In what Cathy suggested we call the Committee About Having a Bad Day, Hare Hobbs told about his broken tooth, about riding his bike and how many times drivers almost nailed him by opening their car door. Then his bike had a flat tire. But only on the bottom. Third base!

Francis Hamit told about a new fraud scheme in India – declaring a relative dead to inherit the person’s property. Even when he’s not dead. Apparently, it’s extremely difficult to become officially undead, er, regain legal standing as one who is actually alive. There’s a new association of people with this difficulty, led by a man who still hasn’t been able to get himself declared alive despite founding the association and running for office and winning. Of course, the skepticism is understandable – certainly in our country, where the late Mel Carnahan was just re-elected Senator from Missouri.

REVIEWS: There was time for reviews, explained Charlie Jackson 2, because tonight’s scheduled program had been postponed for a month.

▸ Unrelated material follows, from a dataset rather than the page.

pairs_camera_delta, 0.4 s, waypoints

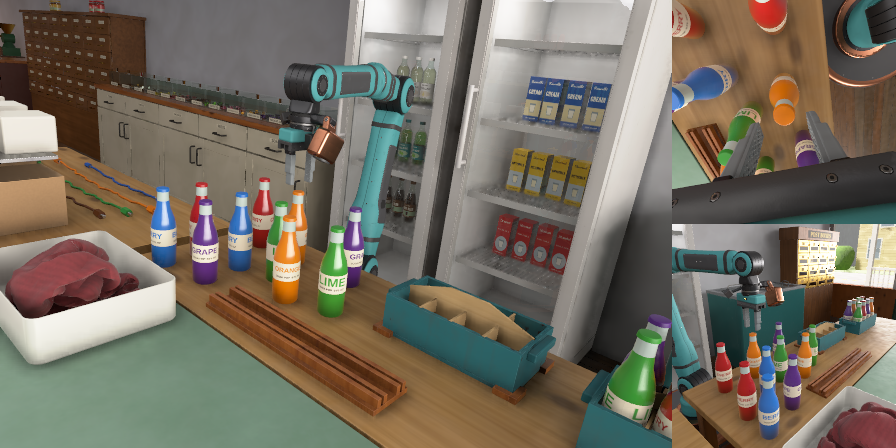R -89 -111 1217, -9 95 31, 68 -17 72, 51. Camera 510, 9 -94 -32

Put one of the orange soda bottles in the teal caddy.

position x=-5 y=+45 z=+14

Beckie Barber saw a movie twice over the Christmas holidays – What Women Want Because what women want is the lead, Mel Gibson. Beckie thought the best part was Mel trying on all the women’s products and waxing his legs. (You know, it’s hard to believe we never had a group specializing in that rent the LASFS.)

Mike Stern wanted us to know that Double Dragon is a movie so bad that it deserves recognition. “If it comes on, turn it off,” he advised. The lead bad guy in the movie has obviously read the Evil Overlords Manual and did all the “do not do’s.” Not to mention the identical twin brothers.

Mike Thorsen felt a bit more positive about Dracula 2000 – it’s not really the greatest vampire movie, but it’s the one he’s been seeing all his life. George Mulligan happily paid a pun find to tell Thorsen, “I gather what you’re saying is the new Dracula movie doesn’t suck.” As long as he was up, Mulligan recommended the book Guardians of Tomorrow, a collection of stories about the Space Patrol.

Charlie Jackson 2 said Black Scorpion is so bad it made Double Dragon look good. Charlie said the woman who has replaced Joan Severance in the sequel doesn’t look good in the outfit – she looks a bit chunky. He wished they could at least have written the characterization up to the level of, say, Nash Bridges. Charlie has now seen 16 movies on the year.

Thorsen also remembered to tell us that in Dracula 2000 we learn Dracula’s secret identity. In case we care.

After the president heroically repelled Chaz Boston Baden’s attempt to submit new business (1) at the end of the meeting (2) not in writing, and (3) without the requisite signatures, there was a heart vote of “Get out of here!” and we adjourned.